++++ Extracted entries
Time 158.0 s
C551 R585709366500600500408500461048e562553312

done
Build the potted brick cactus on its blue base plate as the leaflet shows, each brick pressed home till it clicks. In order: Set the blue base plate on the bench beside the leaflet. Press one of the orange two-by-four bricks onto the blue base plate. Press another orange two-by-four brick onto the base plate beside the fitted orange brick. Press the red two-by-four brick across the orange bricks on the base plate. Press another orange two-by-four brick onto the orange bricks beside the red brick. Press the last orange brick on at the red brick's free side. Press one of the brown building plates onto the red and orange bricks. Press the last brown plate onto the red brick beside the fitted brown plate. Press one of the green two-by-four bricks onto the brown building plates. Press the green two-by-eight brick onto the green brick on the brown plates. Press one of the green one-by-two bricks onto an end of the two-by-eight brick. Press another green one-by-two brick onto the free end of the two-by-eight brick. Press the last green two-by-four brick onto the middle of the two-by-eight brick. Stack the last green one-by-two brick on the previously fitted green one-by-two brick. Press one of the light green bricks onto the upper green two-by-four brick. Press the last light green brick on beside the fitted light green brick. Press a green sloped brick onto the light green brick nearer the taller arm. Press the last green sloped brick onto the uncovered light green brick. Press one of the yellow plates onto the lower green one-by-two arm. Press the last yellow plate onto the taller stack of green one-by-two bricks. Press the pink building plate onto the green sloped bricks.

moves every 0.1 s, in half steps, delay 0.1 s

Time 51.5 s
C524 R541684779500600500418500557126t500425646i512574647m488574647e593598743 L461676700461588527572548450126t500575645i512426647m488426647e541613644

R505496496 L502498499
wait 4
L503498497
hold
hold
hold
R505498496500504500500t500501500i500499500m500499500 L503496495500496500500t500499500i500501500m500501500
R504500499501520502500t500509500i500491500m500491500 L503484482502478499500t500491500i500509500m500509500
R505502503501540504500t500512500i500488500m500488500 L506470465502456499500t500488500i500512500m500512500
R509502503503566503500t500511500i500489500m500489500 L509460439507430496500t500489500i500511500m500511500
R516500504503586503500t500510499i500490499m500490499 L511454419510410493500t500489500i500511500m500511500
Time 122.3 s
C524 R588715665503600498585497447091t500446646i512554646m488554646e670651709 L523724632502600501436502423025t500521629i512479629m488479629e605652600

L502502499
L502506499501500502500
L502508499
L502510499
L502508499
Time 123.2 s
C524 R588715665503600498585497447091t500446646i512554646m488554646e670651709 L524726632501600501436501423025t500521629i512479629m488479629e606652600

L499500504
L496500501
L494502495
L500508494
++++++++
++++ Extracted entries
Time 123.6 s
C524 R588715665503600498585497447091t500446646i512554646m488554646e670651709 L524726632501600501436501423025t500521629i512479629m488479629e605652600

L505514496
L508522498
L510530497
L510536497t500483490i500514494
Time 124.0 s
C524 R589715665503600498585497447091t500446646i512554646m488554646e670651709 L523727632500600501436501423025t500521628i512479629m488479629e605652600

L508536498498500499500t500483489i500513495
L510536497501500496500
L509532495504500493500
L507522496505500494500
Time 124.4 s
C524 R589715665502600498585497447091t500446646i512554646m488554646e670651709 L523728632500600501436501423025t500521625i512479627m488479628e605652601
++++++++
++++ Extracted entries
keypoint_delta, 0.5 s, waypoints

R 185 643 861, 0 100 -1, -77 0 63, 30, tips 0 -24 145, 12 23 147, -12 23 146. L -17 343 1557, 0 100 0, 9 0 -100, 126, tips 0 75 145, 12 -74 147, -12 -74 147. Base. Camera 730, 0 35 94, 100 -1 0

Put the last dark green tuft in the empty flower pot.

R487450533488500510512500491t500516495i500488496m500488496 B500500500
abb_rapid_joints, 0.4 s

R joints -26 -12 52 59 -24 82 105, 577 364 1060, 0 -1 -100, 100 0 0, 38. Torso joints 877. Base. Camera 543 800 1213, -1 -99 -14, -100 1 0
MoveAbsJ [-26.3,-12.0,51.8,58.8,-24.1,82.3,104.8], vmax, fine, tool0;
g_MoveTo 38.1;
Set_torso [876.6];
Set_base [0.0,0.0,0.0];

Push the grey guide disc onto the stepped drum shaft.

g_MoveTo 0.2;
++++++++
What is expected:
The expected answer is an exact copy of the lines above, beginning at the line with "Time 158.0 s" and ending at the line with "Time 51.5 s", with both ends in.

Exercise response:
Time 158.0 s
C551 R585709366500600500408500461048e562553312

done
Build the potted brick cactus on its blue base plate as the leaflet shows, each brick pressed home till it clicks. In order: Set the blue base plate on the bench beside the leaflet. Press one of the orange two-by-four bricks onto the blue base plate. Press another orange two-by-four brick onto the base plate beside the fitted orange brick. Press the red two-by-four brick across the orange bricks on the base plate. Press another orange two-by-four brick onto the orange bricks beside the red brick. Press the last orange brick on at the red brick's free side. Press one of the brown building plates onto the red and orange bricks. Press the last brown plate onto the red brick beside the fitted brown plate. Press one of the green two-by-four bricks onto the brown building plates. Press the green two-by-eight brick onto the green brick on the brown plates. Press one of the green one-by-two bricks onto an end of the two-by-eight brick. Press another green one-by-two brick onto the free end of the two-by-eight brick. Press the last green two-by-four brick onto the middle of the two-by-eight brick. Stack the last green one-by-two brick on the previously fitted green one-by-two brick. Press one of the light green bricks onto the upper green two-by-four brick. Press the last light green brick on beside the fitted light green brick. Press a green sloped brick onto the light green brick nearer the taller arm. Press the last green sloped brick onto the uncovered light green brick. Press one of the yellow plates onto the lower green one-by-two arm. Press the last yellow plate onto the taller stack of green one-by-two bricks. Press the pink building plate onto the green sloped bricks.

moves every 0.1 s, in half steps, delay 0.1 s

Time 51.5 s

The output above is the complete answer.